Потом я обнимаю Ираклия, обнимаю всю мою жизнь, которой, такой, никогда больше не будет; обнимаю мою шелковицу, растущую возле крутой лестницы, ведущей к Проспекту; обнимаю душистым июльским жаром пронизанные хвойные леса над городом; улицу, на которой я была так счастлива, – скоро ветви деревьев, растущих по обеим ее сторонам, покроются нежной листвой и сомкнутся шатром в вышине, но этого я уже не застану. Я улетаю в мир, от которого совсем отвыкла и который совсем отвык от меня. Зачем я делаю это, зачем?
Самолет поднимается, описывает круг и в течение нескольких минут летит вдоль города. Вот он, весь передо мной, омытый слезами моего отчаяния.
А потом я закрываю глаза.
Самолет мерно гудит. Слезы стекают по моим вискам – на шею, и я почему-то никак не могу их вытереть. Шее делается мокро и щекотно. И вдруг моторы замолкают. И наступает тишина. От ужаса я снова открываю глаза. И ничего не вижу, кроме тьмы кромешной. Вот так это, оказывается, бывает?
Но тут чей-то голос оповещает меня, что осталось еще двадцать минут. И наконец я вспоминаю, где я.

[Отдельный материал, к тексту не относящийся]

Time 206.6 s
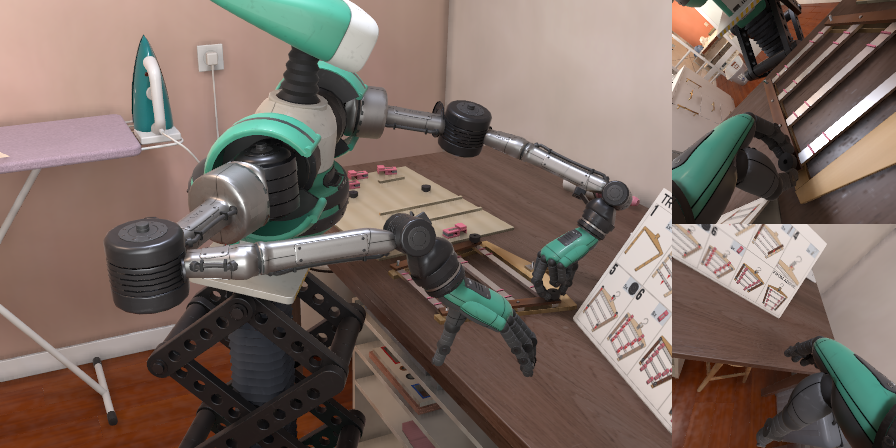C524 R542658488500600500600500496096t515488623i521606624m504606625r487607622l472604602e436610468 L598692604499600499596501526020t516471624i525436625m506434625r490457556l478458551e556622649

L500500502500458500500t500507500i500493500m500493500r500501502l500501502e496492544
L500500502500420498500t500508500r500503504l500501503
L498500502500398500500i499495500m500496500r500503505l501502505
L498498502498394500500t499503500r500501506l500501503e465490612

После короткой паузы чертов реактор опять начинает тихонько поскуливать. Удивительно тонкая машина: реагирует на душевные переживания. Шевелиться нельзя, на голову мою надет прозрачный футуристический шлем. Вот и лежу, умываясь собственными слезами.
Жизнь продолжается так долго, что, успев побыть литературой, опять становится жизнью.

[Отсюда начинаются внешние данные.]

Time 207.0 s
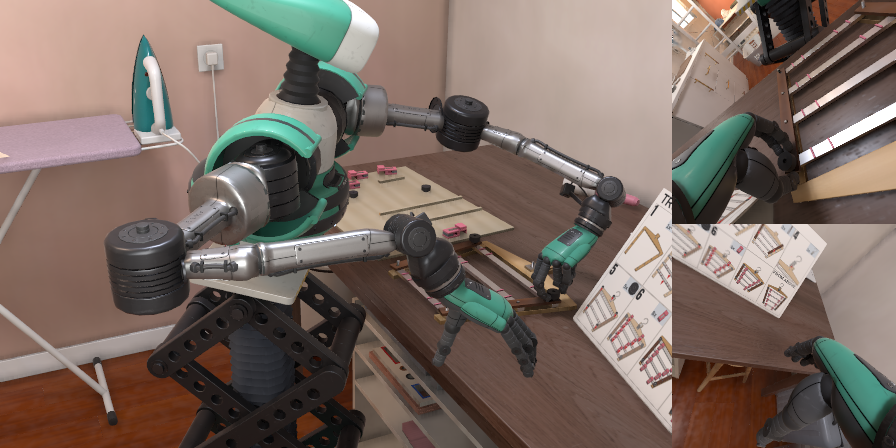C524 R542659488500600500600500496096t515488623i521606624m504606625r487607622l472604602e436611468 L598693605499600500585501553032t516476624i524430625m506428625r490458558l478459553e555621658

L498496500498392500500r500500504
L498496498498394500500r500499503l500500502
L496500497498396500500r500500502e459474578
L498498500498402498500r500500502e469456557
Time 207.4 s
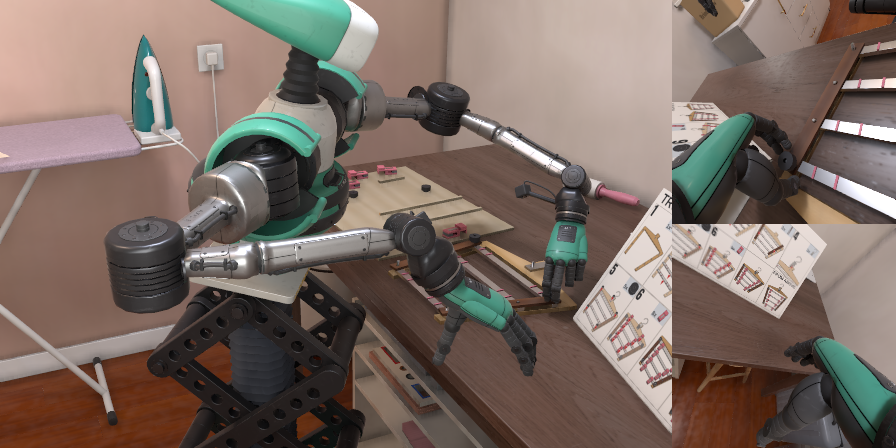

Приехала. А меня, как говорится, не ждали. Пока я там, в Москве, литературные штудии проходила да на Кавказе военной подготовкой занималась, тут, в Питере, всё перетряслось-утряслось, все так называемые ниши давно заняты. А на дворе начало рыночной экономики, приватизация и прочие радости капитализма местного разлива. И крутись, как хочешь. И надо учиться дышать бедной кислородом атмосферой повседневности…
Живу в непрезентабельном районе на южной окраине города, в условно трехкомнатной хрущевке. Старенькую мою бабушку, мамину маму, родители взяли к себе. Квартира – на третьем этаже, лицом в тополиные утешительные объятья. Но объятья – с весны, а пока зима. Все зима и зима. Ничего, думаю. Должно же это когда-нибудь кончиться.